Democrats’ complete control of statewide elected offices and both houses of the New York State legislature have provoked criticism from Republicans, who contend the Democrats’ progressive agenda has gone too far.
In an interview on The Capitol Pressroom, Senate Minority Leader John Flanagan told host Susan Arbetter, “The Senate Democrats have not provided one tax cut.”
Is that true?
We approached Senate Democrats for information on their tax actions, and Press Secretary Jonathan Heppner provided us with a spreadsheet of 26 items, including tax exemptions, credits, and two “reductions.” Of the 26 items, 11 have been signed into law, five passed both the Senate and Assembly, and 10 have been passed only by the Senate.
The two items classified as “reductions” are the property tax cap, which was made permanent in the budget that began April 1, and a budget measure concerning local assessments and equalization rates.
The list from Senate Democrats contained exemptions such as property tax exemptions for certain energy systems, and an exemption from sales tax for vending machine items, both of which were included in the enacted budget. Other exemptions, such as one for breast pump supplies, had only passed the Senate. Another, passed by both houses but not yet signed into law, would allow localities to provide property tax exemptions on accessibility improvements to the homes of severely injured service members.
Tax credits that were enacted include one for green roofs, though this happened after Flanagan made his statement, a three-year extension of a tax credit program for employers of people with disabilities, an incentive for employers to provide child care, a three-year extension for a credit for using clean heating fuel, and expansion of a credit for historic property rehabilitation.
We also asked a spokesman for the Senate minority, Scott Reif, for evidence of Flanagan’s claim. Reif told us that Senate Democrats approved “more than a billion dollars in new taxes and fees” this year and $4.5 billion next year.
Reif’s claim regarding new taxes is accurate, according to David Friedfel, director of state studies at Citizens Budget Commission and a former Assembly majority staff member who worked on budget issues.

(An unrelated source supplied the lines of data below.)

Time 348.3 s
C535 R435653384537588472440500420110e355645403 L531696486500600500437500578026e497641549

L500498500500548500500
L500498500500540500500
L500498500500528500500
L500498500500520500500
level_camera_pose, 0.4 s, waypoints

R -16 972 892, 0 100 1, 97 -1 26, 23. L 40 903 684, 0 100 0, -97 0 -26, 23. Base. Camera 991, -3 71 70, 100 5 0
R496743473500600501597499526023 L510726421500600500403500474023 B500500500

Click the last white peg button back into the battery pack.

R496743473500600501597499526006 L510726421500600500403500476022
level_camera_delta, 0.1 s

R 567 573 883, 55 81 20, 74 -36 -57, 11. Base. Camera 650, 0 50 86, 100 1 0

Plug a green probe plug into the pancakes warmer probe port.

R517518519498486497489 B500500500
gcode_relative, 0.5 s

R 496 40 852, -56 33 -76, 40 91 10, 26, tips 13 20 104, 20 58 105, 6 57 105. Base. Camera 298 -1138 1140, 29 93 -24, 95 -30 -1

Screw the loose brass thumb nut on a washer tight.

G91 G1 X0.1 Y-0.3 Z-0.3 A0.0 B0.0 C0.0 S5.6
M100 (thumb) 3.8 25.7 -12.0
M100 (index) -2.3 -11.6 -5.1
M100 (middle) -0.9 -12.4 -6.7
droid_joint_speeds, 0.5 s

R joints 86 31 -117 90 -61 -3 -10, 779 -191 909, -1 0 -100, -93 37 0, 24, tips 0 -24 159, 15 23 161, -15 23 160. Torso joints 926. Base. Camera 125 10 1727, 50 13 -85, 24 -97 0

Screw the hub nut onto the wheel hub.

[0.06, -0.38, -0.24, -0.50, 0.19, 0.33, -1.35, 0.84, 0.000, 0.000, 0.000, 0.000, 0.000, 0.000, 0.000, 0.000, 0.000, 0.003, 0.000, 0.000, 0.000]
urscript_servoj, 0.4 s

Heppner, the Senate Democrats’ spokesman, noted that Republicans voted against the budget, which made permanent the 2 percent cap on property taxes. The Rockefeller Institute estimates the cap has saved property owners $25 billion since it was enacted in 2012.
Senate Democrats did not include a middle-class income tax cut in their list, which was included in the budget. It is implemented thanks to a previously enacted statute, so they did not claim credit.
Experts we talked to had differing views on whether Senate Democrats had enacted any tax cuts.
Friedfel, who once worked for the Assembly’s Democratic majority, said that the budget “definitely” contained some cuts, such as extension of a film tax credit and the clean heating fuel credit. The property tax cap doesn’t provide a tax cut automatically, Friedfel said, but in looking at an upward trend in property taxes over time, politicians could argue that the cap will result in a cut.
Ron Deutsch, executive director at the Fiscal Policy Institute, which leans left, said it is “debatable” whether the tax cap can be considered a tax cut. The cap allows for 2 percent growth in local property tax levies, though the cap could be keeping taxes lower than they would have been without the cap.
E.J. McMahon, of the right-leaning Empire Center for Public Policy, said the tax cap is a “wonderful thing” but it is not a tax cut. He looked over the list the Senate Democrats provided of credits, exemptions and reductions, and said they aren’t what most people would consider a tax cut.
“When most people hear the phrase ‘tax cut,’ they think of a general reduction in some category of taxes, not a refund you might get if you do something the state wants to encourage,” McMahon said.
Flanagan made it tough on himself by making such a hyperbolic statement — not one tax cut. Senate Democrats have proposed and enacted some forms of tax relief for New Yorkers, though it may not be what most residents would consider a “tax cut.” Many of these exemptions or credits are for narrow segments of the population. The property tax cap, now permanent, has kept property taxes $25 billion lower than they would have been othewise.
We rate Flanagan’s statement Mostly False.